He drug his eyes from the controls he monitored to send her a pitying, disdainful glance. “No, Doc. This isn’t the Starship Enterprise. We don’t have a life-signs detector.”

She nodded, annoyed that she’d actually put a voice to the question, but maybe it’d distracted him from Walsh for the moment. “Right. That’s what I thought.”

He huffed, muttered to himself, and sent her some kind of brief, mournful look. That might have been an apology. Or further scorn. She couldn’t tell and was too preoccupied to pay it much mind.

The capsule lurched. There was a metallic grating sound from the outer hull. Was the capsule supposed to make those sounds?

“Goddamn it, Walsh, try a little fucking finesse,” Bergen grumbled under his breath.

They were jostled again. Walsh announced the docking procedure was underway. There was a coarse, clicking sound and then a couple of loud metallic thuds. Those sounds repeated themselves.

Bergen was nodding, features tense.

The clicking sounded again, and again, followed by a duller, more hollow thud. The ship moved slightly, boosters firing in second-long increments, accompanied by a scraping, warping-metal sound that had Bergen scowling. There was more clicking and another dull thud.

Walsh let out a string of florid curses. Bergen unlatched himself and pushed off toward the level above. He’d led the docking design committee, knew the system better than anyone on board.

Things apparently weren’t lining up as they should. Jane gathered that one of the four docking clamps was skewed and wouldn’t fully latch.

Bergen exclaimed, “Three of four is enough! The system was designed with redundancy in mind.”

Walsh continued to sputter angrily. Jane was sure that Walsh knew Bergen was right. This conversation wasn’t about docking the ship safely. It was about the opportunity to twist the knife, to highlight the failure in the design.

Bergen turned away, rolling his eyes and remarking, “I don’t know what else to tell you. It’s simple geometry. Three points of contact is enough to maintain a seal. Test it. This is far from the worst-case scenario. It’s time to board the damn thing.”

They tested it. Apparently, Bergen was right.

And that was it. It was time to suit up.

Jane’s extremities tingled. She’d been preparing for this moment for almost two years—the others for many more. Now that the moment had finally arrived, it felt far removed from reality, dreamlike.

She released the harness and began to strip down, slipping out of the royal-blue nomex flight suit and the gravity-loading countermeasure skin-suit. That left her in panties. She’d given up on bras long before—they were meant to fight gravity, after all, which was pointless in space.

Modesty was long-since gone. They were six people stuck in a container no larger than a small RV. Even the vacuum-assisted toilet was only a cubby with a small curtain tethered at both ends of the entry.

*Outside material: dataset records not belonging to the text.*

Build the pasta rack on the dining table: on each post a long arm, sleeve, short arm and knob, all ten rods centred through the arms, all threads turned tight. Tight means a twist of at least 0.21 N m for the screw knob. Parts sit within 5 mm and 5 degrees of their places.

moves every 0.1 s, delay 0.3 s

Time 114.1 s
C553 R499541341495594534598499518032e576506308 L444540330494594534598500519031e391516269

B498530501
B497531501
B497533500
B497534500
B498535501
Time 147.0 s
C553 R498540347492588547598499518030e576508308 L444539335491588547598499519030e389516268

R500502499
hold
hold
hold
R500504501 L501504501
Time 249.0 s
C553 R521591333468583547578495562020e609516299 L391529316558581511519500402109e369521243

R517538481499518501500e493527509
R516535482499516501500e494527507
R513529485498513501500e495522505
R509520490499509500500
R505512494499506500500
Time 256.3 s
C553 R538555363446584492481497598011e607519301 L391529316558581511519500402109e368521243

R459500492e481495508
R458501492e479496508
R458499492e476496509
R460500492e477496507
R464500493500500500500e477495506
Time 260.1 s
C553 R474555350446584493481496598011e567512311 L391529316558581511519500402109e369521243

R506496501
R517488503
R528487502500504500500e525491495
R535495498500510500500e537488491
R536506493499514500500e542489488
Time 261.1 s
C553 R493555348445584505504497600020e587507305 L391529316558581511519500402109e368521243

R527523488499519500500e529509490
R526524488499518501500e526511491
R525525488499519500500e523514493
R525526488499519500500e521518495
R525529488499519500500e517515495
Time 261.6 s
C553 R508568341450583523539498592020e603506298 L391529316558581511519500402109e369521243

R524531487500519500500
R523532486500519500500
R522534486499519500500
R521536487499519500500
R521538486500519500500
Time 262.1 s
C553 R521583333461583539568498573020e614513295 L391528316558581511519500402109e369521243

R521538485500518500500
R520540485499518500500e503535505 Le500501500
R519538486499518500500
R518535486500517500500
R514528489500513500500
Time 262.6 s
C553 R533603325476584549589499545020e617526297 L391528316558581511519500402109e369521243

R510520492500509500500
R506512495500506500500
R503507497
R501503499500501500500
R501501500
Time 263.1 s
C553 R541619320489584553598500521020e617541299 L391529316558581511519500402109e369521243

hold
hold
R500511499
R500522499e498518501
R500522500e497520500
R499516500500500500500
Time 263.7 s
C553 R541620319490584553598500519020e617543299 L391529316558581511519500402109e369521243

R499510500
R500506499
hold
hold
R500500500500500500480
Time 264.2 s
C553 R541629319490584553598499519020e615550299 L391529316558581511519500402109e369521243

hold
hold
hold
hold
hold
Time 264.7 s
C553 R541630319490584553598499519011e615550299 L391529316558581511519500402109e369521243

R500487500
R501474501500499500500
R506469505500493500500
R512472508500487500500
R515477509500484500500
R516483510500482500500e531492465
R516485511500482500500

Ajaya opened the locker containing Jane’s LCVG. “I’ll assist with yours, if you’ll lend a hand with mine,” she offered in her lilting, softly-accented voice.

The LCVG was essentially a union suit overlaid with a network of water-filled PVC tubes, worn for the opposite purpose. It kept an astronaut from sweating to death inside the space suit—literally.

She started to put a foot into the spandex leg of the LCVG.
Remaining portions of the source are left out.